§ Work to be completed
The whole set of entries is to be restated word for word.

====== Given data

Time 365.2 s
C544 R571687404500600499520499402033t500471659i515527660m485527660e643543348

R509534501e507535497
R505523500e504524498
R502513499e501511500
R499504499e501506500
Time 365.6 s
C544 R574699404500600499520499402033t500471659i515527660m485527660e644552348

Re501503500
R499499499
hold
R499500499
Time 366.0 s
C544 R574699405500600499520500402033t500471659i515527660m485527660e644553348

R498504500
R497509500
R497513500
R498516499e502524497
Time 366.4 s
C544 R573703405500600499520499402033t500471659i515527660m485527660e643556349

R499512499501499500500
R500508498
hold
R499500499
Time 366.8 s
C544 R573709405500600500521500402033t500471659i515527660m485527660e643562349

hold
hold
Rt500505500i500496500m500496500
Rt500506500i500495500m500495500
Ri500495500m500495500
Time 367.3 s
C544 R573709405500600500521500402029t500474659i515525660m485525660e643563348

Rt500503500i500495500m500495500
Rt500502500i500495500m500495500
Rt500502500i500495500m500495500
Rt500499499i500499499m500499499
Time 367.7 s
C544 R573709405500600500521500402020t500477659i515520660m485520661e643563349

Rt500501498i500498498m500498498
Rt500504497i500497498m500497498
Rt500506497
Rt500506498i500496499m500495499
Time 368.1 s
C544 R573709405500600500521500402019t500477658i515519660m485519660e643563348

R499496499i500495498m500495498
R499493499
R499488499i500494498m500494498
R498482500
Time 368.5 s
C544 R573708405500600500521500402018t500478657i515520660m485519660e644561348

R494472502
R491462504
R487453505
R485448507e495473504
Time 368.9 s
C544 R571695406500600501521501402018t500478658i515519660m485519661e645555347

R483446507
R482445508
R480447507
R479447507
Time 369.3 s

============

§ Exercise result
Time 365.2 s
C544 R571687404500600499520499402033t500471659i515527660m485527660e643543348

R509534501e507535497
R505523500e504524498
R502513499e501511500
R499504499e501506500
Time 365.6 s
C544 R574699404500600499520499402033t500471659i515527660m485527660e644552348

Re501503500
R499499499
hold
R499500499
Time 366.0 s
C544 R574699405500600499520500402033t500471659i515527660m485527660e644553348

R498504500
R497509500
R497513500
R498516499e502524497
Time 366.4 s
C544 R573703405500600499520499402033t500471659i515527660m485527660e643556349

R499512499501499500500
R500508498
hold
R499500499
Time 366.8 s
C544 R573709405500600500521500402033t500471659i515527660m485527660e643562349

hold
hold
Rt500505500i500496500m500496500
Rt500506500i500495500m500495500
Ri500495500m500495500
Time 367.3 s
C544 R573709405500600500521500402029t500474659i515525660m485525660e643563348

Rt500503500i500495500m500495500
Rt500502500i500495500m500495500
Rt500502500i500495500m500495500
Rt500499499i500499499m500499499
Time 367.7 s
C544 R573709405500600500521500402020t500477659i515520660m485520661e643563349

Rt500501498i500498498m500498498
Rt500504497i500497498m500497498
Rt500506497
Rt500506498i500496499m500495499
Time 368.1 s
C544 R573709405500600500521500402019t500477658i515519660m485519660e643563348

R499496499i500495498m500495498
R499493499
R499488499i500494498m500494498
R498482500
Time 368.5 s
C544 R573708405500600500521500402018t500478657i515520660m485519660e644561348

R494472502
R491462504
R487453505
R485448507e495473504
Time 368.9 s
C544 R571695406500600501521501402018t500478658i515519660m485519661e645555347

R483446507
R482445508
R480447507
R479447507
Time 369.3 s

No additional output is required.